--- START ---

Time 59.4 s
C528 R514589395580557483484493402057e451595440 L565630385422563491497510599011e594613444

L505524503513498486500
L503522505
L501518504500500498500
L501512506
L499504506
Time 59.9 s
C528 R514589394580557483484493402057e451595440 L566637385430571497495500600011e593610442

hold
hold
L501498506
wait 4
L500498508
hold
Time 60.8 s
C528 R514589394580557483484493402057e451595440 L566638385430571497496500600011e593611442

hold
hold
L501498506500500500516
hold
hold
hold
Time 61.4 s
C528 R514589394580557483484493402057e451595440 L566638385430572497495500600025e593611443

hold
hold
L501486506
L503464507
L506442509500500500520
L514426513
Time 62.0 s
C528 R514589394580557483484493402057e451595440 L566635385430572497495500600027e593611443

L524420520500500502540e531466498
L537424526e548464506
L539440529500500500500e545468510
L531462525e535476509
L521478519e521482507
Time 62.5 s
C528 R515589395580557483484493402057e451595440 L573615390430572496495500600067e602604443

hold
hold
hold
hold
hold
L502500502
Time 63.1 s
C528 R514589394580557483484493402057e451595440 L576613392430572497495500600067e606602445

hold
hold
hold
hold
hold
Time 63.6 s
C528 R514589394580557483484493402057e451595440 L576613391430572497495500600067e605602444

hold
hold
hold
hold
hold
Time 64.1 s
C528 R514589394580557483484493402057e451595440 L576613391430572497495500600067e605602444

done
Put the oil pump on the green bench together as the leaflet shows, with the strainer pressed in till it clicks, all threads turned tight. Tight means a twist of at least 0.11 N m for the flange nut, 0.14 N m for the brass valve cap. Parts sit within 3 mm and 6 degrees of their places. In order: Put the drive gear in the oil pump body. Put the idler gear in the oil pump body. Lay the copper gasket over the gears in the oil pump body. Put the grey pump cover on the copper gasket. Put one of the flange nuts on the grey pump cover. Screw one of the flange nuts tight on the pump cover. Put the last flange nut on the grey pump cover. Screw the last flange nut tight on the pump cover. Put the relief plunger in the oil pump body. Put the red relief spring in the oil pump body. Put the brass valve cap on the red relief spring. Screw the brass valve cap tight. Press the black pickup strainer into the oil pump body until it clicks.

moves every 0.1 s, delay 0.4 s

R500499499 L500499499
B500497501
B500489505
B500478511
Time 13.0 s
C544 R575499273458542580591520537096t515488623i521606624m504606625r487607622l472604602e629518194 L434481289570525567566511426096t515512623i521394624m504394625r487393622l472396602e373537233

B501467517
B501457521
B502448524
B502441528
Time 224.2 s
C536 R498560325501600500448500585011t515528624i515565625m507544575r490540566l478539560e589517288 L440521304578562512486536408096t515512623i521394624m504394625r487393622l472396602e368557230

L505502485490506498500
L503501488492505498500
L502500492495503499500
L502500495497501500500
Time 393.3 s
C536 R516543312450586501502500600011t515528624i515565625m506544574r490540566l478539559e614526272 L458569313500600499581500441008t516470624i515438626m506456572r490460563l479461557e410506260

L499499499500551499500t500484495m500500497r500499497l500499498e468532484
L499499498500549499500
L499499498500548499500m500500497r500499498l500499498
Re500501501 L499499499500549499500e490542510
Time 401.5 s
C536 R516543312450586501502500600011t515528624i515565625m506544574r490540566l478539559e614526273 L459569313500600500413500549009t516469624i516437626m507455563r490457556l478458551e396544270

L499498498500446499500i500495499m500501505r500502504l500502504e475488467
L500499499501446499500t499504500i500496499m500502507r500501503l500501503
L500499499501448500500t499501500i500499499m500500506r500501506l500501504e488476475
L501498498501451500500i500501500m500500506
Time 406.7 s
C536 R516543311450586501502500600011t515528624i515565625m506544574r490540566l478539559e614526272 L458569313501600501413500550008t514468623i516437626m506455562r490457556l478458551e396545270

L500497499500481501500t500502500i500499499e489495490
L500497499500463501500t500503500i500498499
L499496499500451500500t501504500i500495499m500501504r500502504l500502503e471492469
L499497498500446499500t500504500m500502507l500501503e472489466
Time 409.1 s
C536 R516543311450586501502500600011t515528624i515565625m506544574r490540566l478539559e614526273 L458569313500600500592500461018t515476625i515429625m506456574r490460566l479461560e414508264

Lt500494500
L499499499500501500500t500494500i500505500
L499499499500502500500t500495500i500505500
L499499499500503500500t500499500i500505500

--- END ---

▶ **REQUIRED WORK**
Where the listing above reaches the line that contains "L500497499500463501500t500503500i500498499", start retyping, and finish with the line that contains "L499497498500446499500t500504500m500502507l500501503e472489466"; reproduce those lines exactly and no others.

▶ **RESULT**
L500497499500463501500t500503500i500498499
L499496499500451500500t501504500i500495499m500501504r500502504l500502503e471492469
L499497498500446499500t500504500m500502507l500501503e472489466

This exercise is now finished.